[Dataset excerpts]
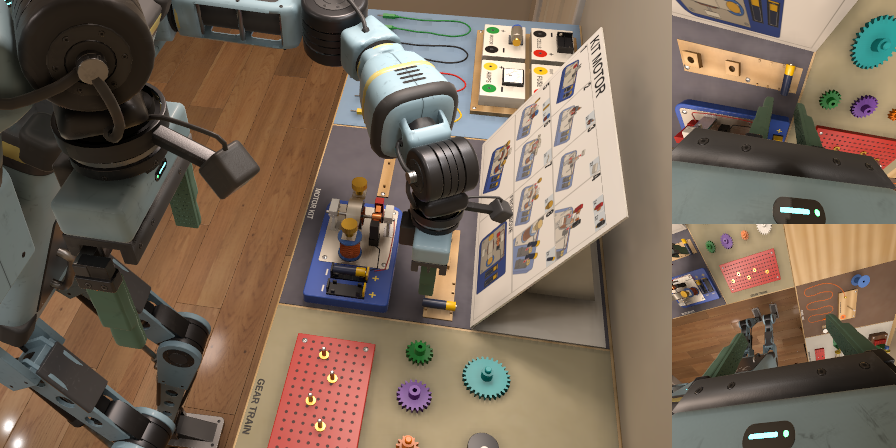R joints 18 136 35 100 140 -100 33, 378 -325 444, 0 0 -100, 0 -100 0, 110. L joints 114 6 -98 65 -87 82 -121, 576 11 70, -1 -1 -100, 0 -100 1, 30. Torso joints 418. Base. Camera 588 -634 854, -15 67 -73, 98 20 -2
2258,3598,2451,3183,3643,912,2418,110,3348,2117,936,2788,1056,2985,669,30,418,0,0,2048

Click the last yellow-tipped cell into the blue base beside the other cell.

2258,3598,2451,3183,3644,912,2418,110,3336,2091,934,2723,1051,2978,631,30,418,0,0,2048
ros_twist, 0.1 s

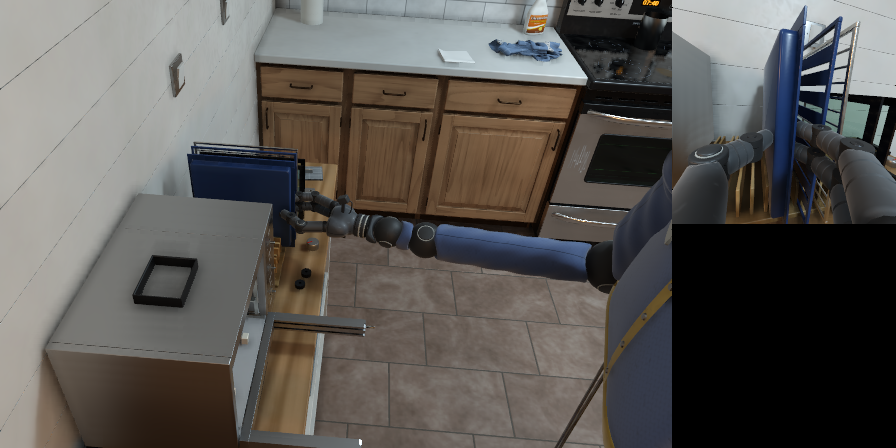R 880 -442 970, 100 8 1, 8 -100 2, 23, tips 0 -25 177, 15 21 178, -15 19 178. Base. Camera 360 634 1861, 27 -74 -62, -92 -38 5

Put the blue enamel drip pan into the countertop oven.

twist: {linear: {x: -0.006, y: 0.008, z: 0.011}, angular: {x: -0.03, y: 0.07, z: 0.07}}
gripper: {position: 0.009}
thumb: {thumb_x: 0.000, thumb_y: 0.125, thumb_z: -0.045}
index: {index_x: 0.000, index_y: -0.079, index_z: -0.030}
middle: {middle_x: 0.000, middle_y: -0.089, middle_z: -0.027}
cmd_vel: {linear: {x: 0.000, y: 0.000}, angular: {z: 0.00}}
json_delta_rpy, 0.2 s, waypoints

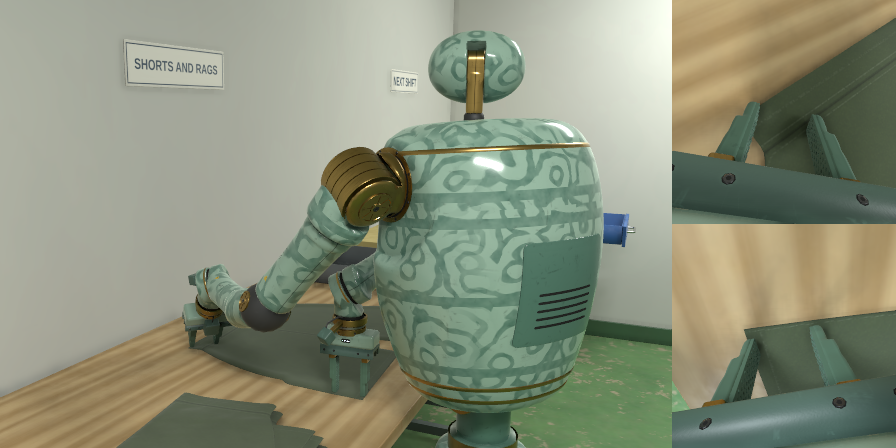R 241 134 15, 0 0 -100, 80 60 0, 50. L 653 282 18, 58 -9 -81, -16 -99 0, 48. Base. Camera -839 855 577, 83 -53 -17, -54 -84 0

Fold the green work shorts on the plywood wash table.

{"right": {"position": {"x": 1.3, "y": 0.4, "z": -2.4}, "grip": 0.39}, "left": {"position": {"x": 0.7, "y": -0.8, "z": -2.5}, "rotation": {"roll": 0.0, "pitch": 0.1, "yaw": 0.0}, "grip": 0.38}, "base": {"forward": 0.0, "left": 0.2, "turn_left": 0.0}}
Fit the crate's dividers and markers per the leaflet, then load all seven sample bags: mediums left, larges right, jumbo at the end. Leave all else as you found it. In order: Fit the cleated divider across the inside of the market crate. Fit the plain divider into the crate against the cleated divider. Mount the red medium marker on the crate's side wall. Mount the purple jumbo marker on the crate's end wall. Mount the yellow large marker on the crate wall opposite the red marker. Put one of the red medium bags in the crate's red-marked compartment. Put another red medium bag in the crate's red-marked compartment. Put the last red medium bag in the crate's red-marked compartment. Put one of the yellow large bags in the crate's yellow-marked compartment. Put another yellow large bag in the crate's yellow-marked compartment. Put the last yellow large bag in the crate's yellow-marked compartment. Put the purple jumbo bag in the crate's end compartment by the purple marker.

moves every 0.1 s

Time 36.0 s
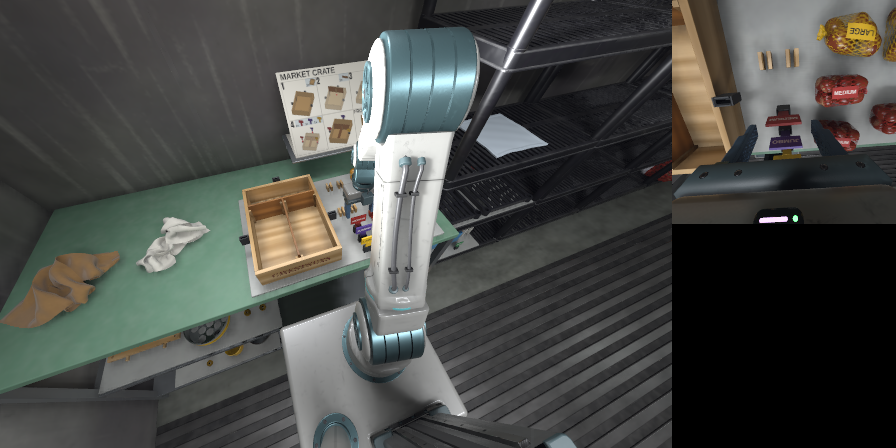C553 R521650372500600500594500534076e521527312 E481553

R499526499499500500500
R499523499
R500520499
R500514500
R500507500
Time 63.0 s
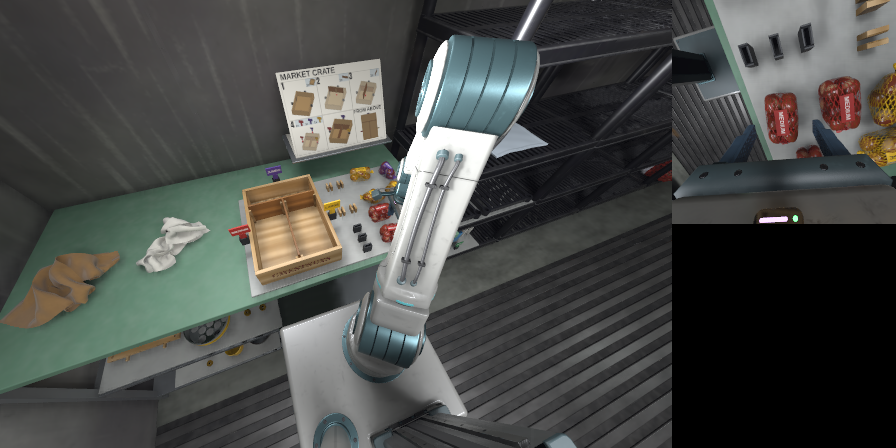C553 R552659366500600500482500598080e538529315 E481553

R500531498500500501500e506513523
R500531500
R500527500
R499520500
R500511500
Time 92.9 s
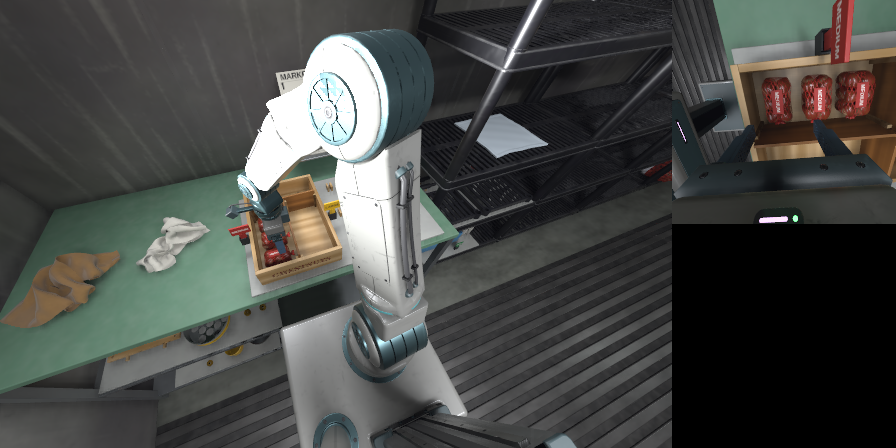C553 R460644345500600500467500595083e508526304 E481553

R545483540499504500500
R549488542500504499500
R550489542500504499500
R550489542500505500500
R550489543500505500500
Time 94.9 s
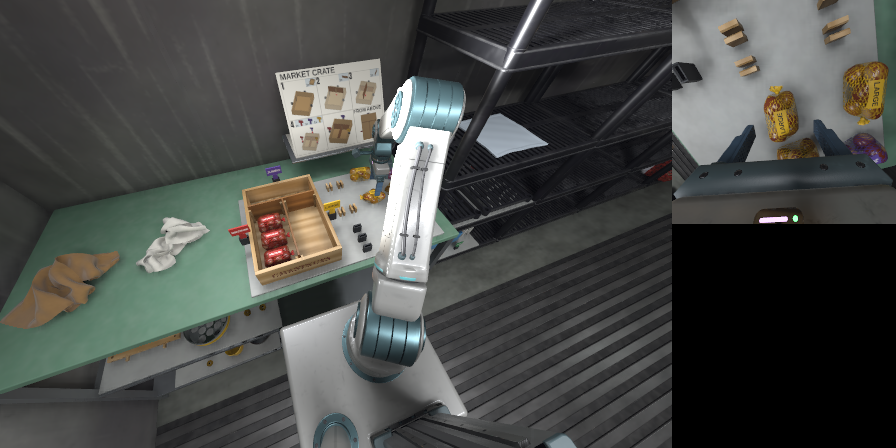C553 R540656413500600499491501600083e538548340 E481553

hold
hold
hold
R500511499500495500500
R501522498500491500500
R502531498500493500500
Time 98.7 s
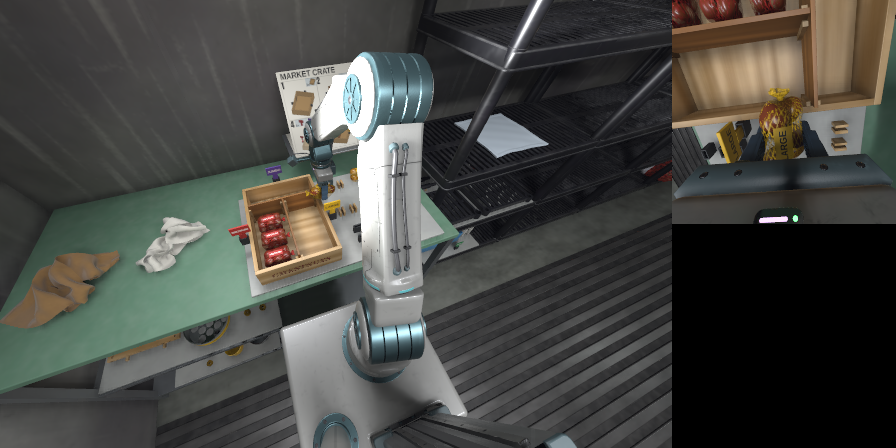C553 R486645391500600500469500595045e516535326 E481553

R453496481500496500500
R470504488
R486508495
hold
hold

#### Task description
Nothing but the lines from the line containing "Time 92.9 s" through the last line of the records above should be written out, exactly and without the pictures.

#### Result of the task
Time 92.9 s
C553 R460644345500600500467500595083e508526304 E481553

R545483540499504500500
R549488542500504499500
R550489542500504499500
R550489542500505500500
R550489543500505500500
Time 94.9 s
C553 R540656413500600499491501600083e538548340 E481553

hold
hold
hold
R500511499500495500500
R501522498500491500500
R502531498500493500500
Time 98.7 s
C553 R486645391500600500469500595045e516535326 E481553

R453496481500496500500
R470504488
R486508495
hold
hold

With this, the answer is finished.